「健康寿命」を延ばすために1日どれだけ歩けばいいのか? 新たな分析結果をまとめた研究チームを取材した。
気軽にできる健康法“ウォーキング”
健康のために日頃気を付けていることは?街の人に聞くと「糖質制限。ご飯は1日3食のうち1食だけ」と食事を気にする女性や、「朝、体操しています」とラジオ体操を続けている男性。また「腕立て伏せや腹筋」と肉体を鍛えている男性など人それぞれだ。
この記事の画像(9枚)中でも“手軽にできる”こととして「歩く」と答える人が多かった。「血圧を低くするということで、歩くことを心がけている」(60代男性)、「ウォーキングです」(70代男性)、「普段は近所で3000歩か、4000歩、歩いている」(60代男性)と、ウォーキングに注目が集まっているようだ。
福岡市民の憩いの場、大濠公園は、池の畔は約2キロの周回コースになっている。猛暑の中、この日も歩く人たちの姿が多く見られた。
1日に歩く目安は何歩?
1日にどれくらい歩いているのか?ウォーキング中の人にたずねると「1万歩いかないくらい。体の調子が良くなりました」と話す男性や「7~8キロ(=約1万歩)。健康のため」と話す男性。「一応、目標は1万5000歩。それくらいが一番健康にいいと聞いたので。暑いですけど」(男性)と、健康のために「1日1万歩」を目安に歩いている人が多い。

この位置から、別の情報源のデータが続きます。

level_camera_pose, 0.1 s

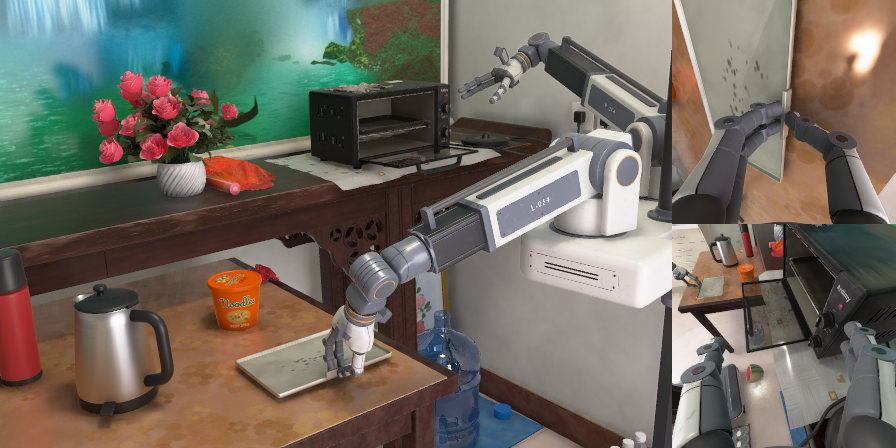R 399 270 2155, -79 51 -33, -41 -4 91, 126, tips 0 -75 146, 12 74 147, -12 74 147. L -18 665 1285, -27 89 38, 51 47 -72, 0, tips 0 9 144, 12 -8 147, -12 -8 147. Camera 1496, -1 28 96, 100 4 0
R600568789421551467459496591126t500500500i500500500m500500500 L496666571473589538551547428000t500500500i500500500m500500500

一方、福岡市の繁華街、天神。街を行き交うビジネスマンや買い物をしている人は「2万歩くらい。普通に散歩するみたいな感じで歩いています」(男性)、「3時間は歩く。いろいろ見ながら動けるときに動こうかなと」(女性)と通勤やショッピングなど、日常生活の中に「歩くこと」を意識して取り入れている人が多い。
厚生労働省が発表した日本人の平均寿命は、女性が87.14歳、男性が81.09歳(2024年7月現在)。
世界の平均寿命ランキングを見ると、男性は5位、女性は39年連続で1位と、世界有数の長寿国となっている。
研究チームの答えは「1日9000歩」
長寿を目指して、一体、1日どれくらい歩けば健康維持に効果があるのか?また、歩けば歩くほど体にいいのか?そんな疑問について京都府立医科大などのチームが新たな研究結果を発表した。
京都府立医科大学の西真宏助教は「これまで、多く歩けば歩くほどいいという風潮があったが、9000歩を超えても効果は一定になる」と意外とも思える結果を発表。研究チームがたどり着いた答えは「1日9000歩」なのだ。
研究チームは、成人男女、約5000人分のデータを抽出して解析。その結果、1日9000歩までは歩数が増えるにつれて効果が明確に高まったものの、9000歩を超えるとほとんど差が出なかったという。
西助教は「これまで歩けば歩くほどいいと言われていたが、目標が明確になったことで、ウォーキングにこれから取り組もうという方は、明確な目標がある方が運動に取り込みやすいのかなと思いますし、そういう意味では目標値を提唱できたのはよかった」と話す。
厚生労働省によれば、1000歩の歩行距離は600~700mに相当する。1万歩には6~7km程度の歩行が必要になる。また歩行時間については1000歩で約10分かかるため、1万歩を歩くには100分=1時間40分歩く必要があるという。
誰もが気になる健康寿命。延ばすためには「1日9000歩」。意識してみてはいかが?